March 30, 2017 — Global technology leader Laird (LRD: London) has improved its advanced PC Series Power Cycling thermoelectric module (TEM) for applications that require high reliability and high volume thermal cycling between multiple temperature set points. The enhanced PC Series is now proven to perform more than 1-million temperature cycles, extending the mean time between failure (MTBF) in molecular diagnostics, clinical diagnostics, analytical instrumentation, and more.
Thermal cycling exposes TEMs to mechanical stresses as the module contracts and expands from repeated cooling and heating cycles. Standard TEMs are traditionally designed for refrigeration applications only. The high-temperature diffusion of impurities and mechanical stresses over time can significantly reduce the operational life of a standard TEM.
The Power Cycling thermoelectric modules are specially constructed to reduce the amount of stress induced on the thermoelectric elements during operation. This enables the high number of temperature cycles. Combined with an operating temperature up to 120 degree C, the PC Series exceeds the requirements for high volume power cycling applications.

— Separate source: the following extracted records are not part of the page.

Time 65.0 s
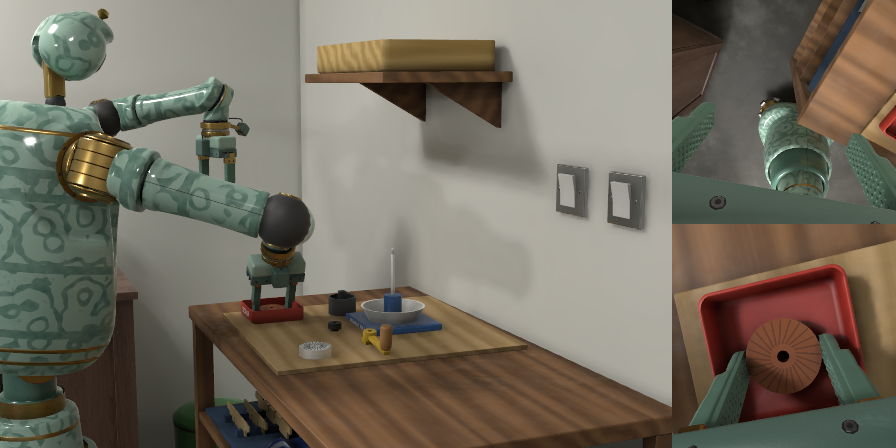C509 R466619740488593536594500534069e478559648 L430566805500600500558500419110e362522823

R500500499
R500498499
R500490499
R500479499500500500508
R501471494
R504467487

In addition, the PC Series provides a lower total cost of ownership, while increasing throughput of diagnostic equipment.
“In modern diagnostic and analytical instruments, thermoelectric modules are typically used to achieve the rapid temperature changes. Laird’s thermoelectric modules offer significant advantages when compared to other types of thermal cycling devices including more precise temperature control, compactness, faster temperature ramp rates and efficiency,” said Anders Kottenauer, Senior Vice President of Laird’s Engineered Thermal Systems. “We are ecstatic to announce another milestone in the Power Cycling PC Series technology, achieving 1-million thermal cycles with minimal degradation.”
The new PC Series TEM is constructed with multiple layers between the ceramic substrates, copper buss bars and semiconductor couples. To reduce thermally induced stress, a flexible and thermally conductive “soft layer” is inserted between the cold side ceramic substrate and copper buss bars. The integration of the polymer into the thermoelectric modules absorbs the mechanically induced stresses caused by rapid temperature cycling. As a result, the stress induced on the semiconductor couples and solder joints are significantly reduced, extending the overall operational life of TEM.